Big Bug est une pièce de théâtre, du théâtre de boulevard. C'est déjà le premier postulat que la foule hargneuse qui s'en prend au film n'a pas su comprendre. Si c'est un peu ringard, si c'est un peu gênant, si c'est kitsch, si c'est surjoué...Ce n'est pas un accident. C'est volontaire. Vous avez le droit d'aimer ou de ne pas aimer, mais c'est déjà la première chose à reconnaître pour accepter l'univers que nous présente Jeunet. Vous êtes entre la sitcom et la pièce de théâtre.
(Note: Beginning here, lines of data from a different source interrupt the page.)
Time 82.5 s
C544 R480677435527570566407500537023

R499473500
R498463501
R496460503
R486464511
Secundo, cette pièce de théâtre est d'une folle inventivité, fourmille d'idées créatives (certaines technologies étant volontairement obsolètes et anachroniques) et se pare dans une ironie, un sarcasme et un cynisme assez fou. Le commentaire social, politique, philosophique sur cette stupide France de la société de consommation est permanent. Et contrairement à ce que vomit la presse, le commentaire est fin, les commentaires sont nombreux, les détails constants et l'humour assez taquin. Bref, une pièce de théâtre de boulevard qui ridiculise la condition de l'homme moderne, de ses obsessions futiles et de ses hypocrisies qui forment des ouragans.
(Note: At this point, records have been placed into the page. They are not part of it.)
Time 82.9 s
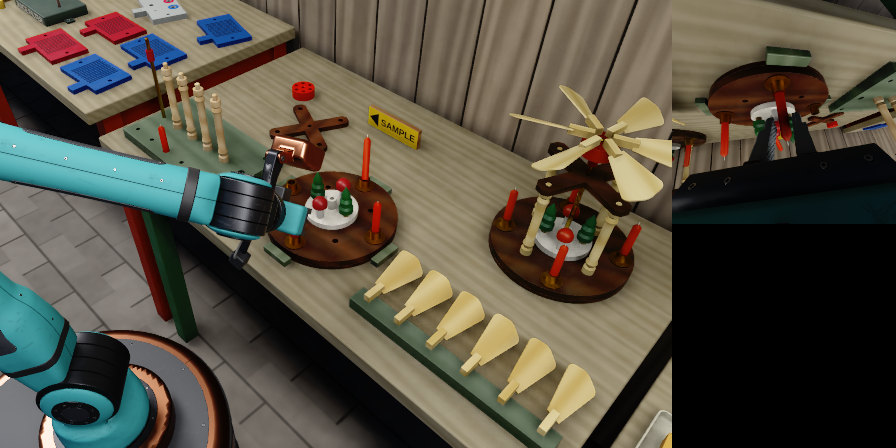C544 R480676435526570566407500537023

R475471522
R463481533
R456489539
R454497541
Ce film pourrait être un excellent épisode décalé de Black Mirror, un épisode complet, une mise en abîme de la télé, un sitcom qui montre un décalage violent entre la légèreté des mœurs des chimpanzés que nous sommes et les menaces que nous font peser les technophiles, la domotique, l'IA, la surveillance de masse et la techno-dictature au-dessus de nos têtes.
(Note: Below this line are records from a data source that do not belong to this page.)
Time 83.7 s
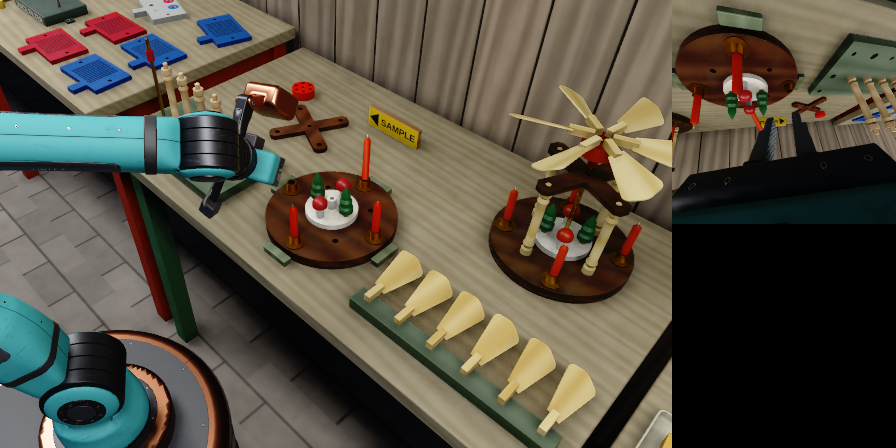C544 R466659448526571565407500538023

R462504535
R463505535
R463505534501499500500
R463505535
Par ailleurs, les effets spéciaux sont géniaux, les effets de design aussi, avec un style 60's et une touche esthétique uchronique, certains effets pratiques sont absolument spectaculaires (Jeunet fait toujours des effets spéciaux ahurissants avec des budgets minimes à mille lieux de la laideur-fond-vert des blockbusters Hollywoodiens), la réalisation est dynamique et le cadre bien posé (à la manière de Jeunet, vous ne serez pas dépaysés) et certaines scènes de la fin du film sont franchement spectaculaires, vives et calibrées au millimètre avec des effets pratiques et numériques très percutants.
La presse a scindé le film, car en France, il est de bon goût de saboter toute personne qui a l'outrecuidance d'essayer et de proposer une vision artistique riche et totale qui semble déranger l'indigence créative et la pauvre imagination nationale.
Le film n'est pas parfait, le sur-jeu peut être pénible, sa fin manque un peu de profondeur, quoi qu'il en soit, ce film n'est pas un ratage, il est l'inverse et je préfère un film imparfait avec une forte proposition artistique qu'une énième fadeur convenue sur laquelle la presse française pratiquera son ordinaire onanisme.
Ce n'est pas parce que le film est léger (c'est une comédie) qu'il manque de profondeur. De plus le film commente notre époque (et jusqu'au Macrofascisme) à la perfection.